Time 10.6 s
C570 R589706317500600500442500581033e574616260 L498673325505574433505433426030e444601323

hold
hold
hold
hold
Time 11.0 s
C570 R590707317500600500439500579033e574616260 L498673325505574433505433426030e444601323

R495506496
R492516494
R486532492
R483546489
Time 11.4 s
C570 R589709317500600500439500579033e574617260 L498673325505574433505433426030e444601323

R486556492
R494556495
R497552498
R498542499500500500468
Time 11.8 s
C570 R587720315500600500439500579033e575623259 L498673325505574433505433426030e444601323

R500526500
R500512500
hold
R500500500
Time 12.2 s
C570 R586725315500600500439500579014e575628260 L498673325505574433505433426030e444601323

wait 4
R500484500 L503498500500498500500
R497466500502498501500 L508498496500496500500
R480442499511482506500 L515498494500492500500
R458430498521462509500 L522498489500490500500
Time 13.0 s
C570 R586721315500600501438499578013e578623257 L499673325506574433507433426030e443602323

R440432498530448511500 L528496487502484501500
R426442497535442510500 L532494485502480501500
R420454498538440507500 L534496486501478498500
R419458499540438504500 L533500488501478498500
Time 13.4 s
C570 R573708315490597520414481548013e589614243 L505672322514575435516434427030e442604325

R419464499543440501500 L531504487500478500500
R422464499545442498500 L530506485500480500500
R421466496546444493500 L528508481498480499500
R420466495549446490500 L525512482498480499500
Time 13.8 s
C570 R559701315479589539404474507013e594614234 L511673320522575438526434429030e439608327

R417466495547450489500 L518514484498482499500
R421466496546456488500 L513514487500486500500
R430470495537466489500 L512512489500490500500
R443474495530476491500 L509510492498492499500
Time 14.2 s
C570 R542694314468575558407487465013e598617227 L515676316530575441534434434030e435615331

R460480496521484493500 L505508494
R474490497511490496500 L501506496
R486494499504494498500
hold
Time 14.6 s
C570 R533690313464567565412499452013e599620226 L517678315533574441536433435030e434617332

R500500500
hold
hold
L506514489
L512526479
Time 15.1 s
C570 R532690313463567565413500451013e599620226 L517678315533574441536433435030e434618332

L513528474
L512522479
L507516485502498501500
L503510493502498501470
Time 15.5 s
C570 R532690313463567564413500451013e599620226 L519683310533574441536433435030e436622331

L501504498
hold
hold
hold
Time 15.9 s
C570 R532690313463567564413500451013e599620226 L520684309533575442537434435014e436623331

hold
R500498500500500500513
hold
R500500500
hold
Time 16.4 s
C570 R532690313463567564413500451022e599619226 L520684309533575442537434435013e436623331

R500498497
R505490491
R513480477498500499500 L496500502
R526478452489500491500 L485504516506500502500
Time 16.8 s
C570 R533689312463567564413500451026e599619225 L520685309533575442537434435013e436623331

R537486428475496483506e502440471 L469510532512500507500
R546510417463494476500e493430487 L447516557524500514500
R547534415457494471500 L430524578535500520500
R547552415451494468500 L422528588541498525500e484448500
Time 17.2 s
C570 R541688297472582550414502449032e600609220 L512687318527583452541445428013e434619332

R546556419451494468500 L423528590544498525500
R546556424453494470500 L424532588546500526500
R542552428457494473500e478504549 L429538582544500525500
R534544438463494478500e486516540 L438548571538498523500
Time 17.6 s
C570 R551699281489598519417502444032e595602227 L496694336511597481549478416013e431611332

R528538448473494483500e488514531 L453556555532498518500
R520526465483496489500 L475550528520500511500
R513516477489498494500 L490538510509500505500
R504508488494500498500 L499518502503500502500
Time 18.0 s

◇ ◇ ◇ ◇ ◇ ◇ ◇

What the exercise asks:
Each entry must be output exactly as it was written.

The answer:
Time 10.6 s
C570 R589706317500600500442500581033e574616260 L498673325505574433505433426030e444601323

hold
hold
hold
hold
Time 11.0 s
C570 R590707317500600500439500579033e574616260 L498673325505574433505433426030e444601323

R495506496
R492516494
R486532492
R483546489
Time 11.4 s
C570 R589709317500600500439500579033e574617260 L498673325505574433505433426030e444601323

R486556492
R494556495
R497552498
R498542499500500500468
Time 11.8 s
C570 R587720315500600500439500579033e575623259 L498673325505574433505433426030e444601323

R500526500
R500512500
hold
R500500500
Time 12.2 s
C570 R586725315500600500439500579014e575628260 L498673325505574433505433426030e444601323

wait 4
R500484500 L503498500500498500500
R497466500502498501500 L508498496500496500500
R480442499511482506500 L515498494500492500500
R458430498521462509500 L522498489500490500500
Time 13.0 s
C570 R586721315500600501438499578013e578623257 L499673325506574433507433426030e443602323

R440432498530448511500 L528496487502484501500
R426442497535442510500 L532494485502480501500
R420454498538440507500 L534496486501478498500
R419458499540438504500 L533500488501478498500
Time 13.4 s
C570 R573708315490597520414481548013e589614243 L505672322514575435516434427030e442604325

R419464499543440501500 L531504487500478500500
R422464499545442498500 L530506485500480500500
R421466496546444493500 L528508481498480499500
R420466495549446490500 L525512482498480499500
Time 13.8 s
C570 R559701315479589539404474507013e594614234 L511673320522575438526434429030e439608327

R417466495547450489500 L518514484498482499500
R421466496546456488500 L513514487500486500500
R430470495537466489500 L512512489500490500500
R443474495530476491500 L509510492498492499500
Time 14.2 s
C570 R542694314468575558407487465013e598617227 L515676316530575441534434434030e435615331

R460480496521484493500 L505508494
R474490497511490496500 L501506496
R486494499504494498500
hold
Time 14.6 s
C570 R533690313464567565412499452013e599620226 L517678315533574441536433435030e434617332

R500500500
hold
hold
L506514489
L512526479
Time 15.1 s
C570 R532690313463567565413500451013e599620226 L517678315533574441536433435030e434618332

L513528474
L512522479
L507516485502498501500
L503510493502498501470
Time 15.5 s
C570 R532690313463567564413500451013e599620226 L519683310533574441536433435030e436622331

L501504498
hold
hold
hold
Time 15.9 s
C570 R532690313463567564413500451013e599620226 L520684309533575442537434435014e436623331

hold
R500498500500500500513
hold
R500500500
hold
Time 16.4 s
C570 R532690313463567564413500451022e599619226 L520684309533575442537434435013e436623331

R500498497
R505490491
R513480477498500499500 L496500502
R526478452489500491500 L485504516506500502500
Time 16.8 s
C570 R533689312463567564413500451026e599619225 L520685309533575442537434435013e436623331

R537486428475496483506e502440471 L469510532512500507500
R546510417463494476500e493430487 L447516557524500514500
R547534415457494471500 L430524578535500520500
R547552415451494468500 L422528588541498525500e484448500
Time 17.2 s
C570 R541688297472582550414502449032e600609220 L512687318527583452541445428013e434619332

R546556419451494468500 L423528590544498525500
R546556424453494470500 L424532588546500526500
R542552428457494473500e478504549 L429538582544500525500
R534544438463494478500e486516540 L438548571538498523500
Time 17.6 s
C570 R551699281489598519417502444032e595602227 L496694336511597481549478416013e431611332

R528538448473494483500e488514531 L453556555532498518500
R520526465483496489500 L475550528520500511500
R513516477489498494500 L490538510509500505500
R504508488494500498500 L499518502503500502500
Time 18.0 s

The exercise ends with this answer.